March 8th 1860
Dear Sir
I am in a Madhouse & quite forget your Name or who you are you must excuse me for I have nothing to commu[n]icate or tell of & why I am shut up I don’t know
I have nothing to say so I conclude
Yours respectfully
John Clare
John Clare had been an inpatient at Northampton General Lunatic Asylum for almost twenty years when he wrote his last letter, to James Hipkins. Hipkins, who had never met Clare but admired his work, had written to Dr Wing, the asylum superintendent to enquire after the poet’s health. Wing tried to persuade Clare to write a poem for Hipkins — instead he wrote this letter.

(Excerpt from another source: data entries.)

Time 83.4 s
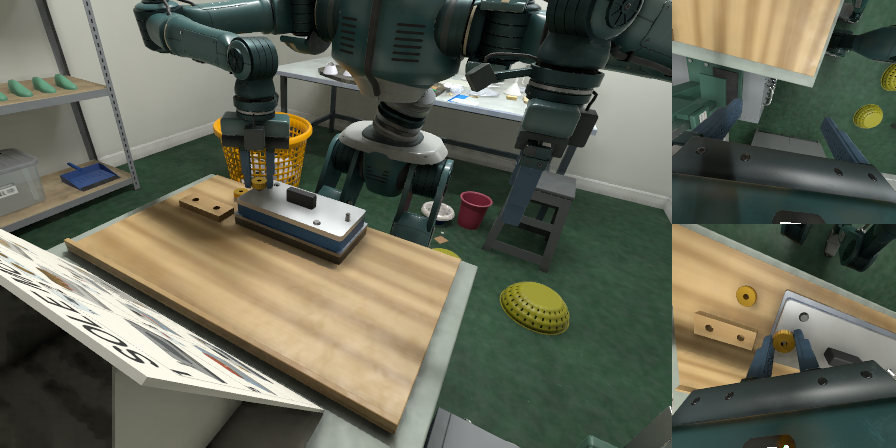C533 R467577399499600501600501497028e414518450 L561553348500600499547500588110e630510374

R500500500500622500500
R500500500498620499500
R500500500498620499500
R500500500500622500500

On first reading it is the writing of a man who has, in the old quaint phrase, lost his mind. And yet on second reading, on its own terms, it is quite lucid and reasonable. It begins and ends with standard politeness, and Clare describes his state of mind and predicament with a plain honesty. As Jonathan Bate says in his biography of Clare, ‘this is a voice not of madness but of quiet despair’.
There are days of quiet despair for many of us. There are times when we have nothing to say. There are situations we are unable to make sense of. Clare’s depression eventually engulfed him. He had continued to write poetry, albeit in a fragmentary and effortful way, during his stay at the Asylum but by 1860 he had no poetry left. John Clare, ‘the Peasant Poet’, died in May 1864 and was buried in his home village of Helpston, in the county of Northamptonshire.
(Photograph of John Clare by WW Law – Public Domain via Wikimedia Commons)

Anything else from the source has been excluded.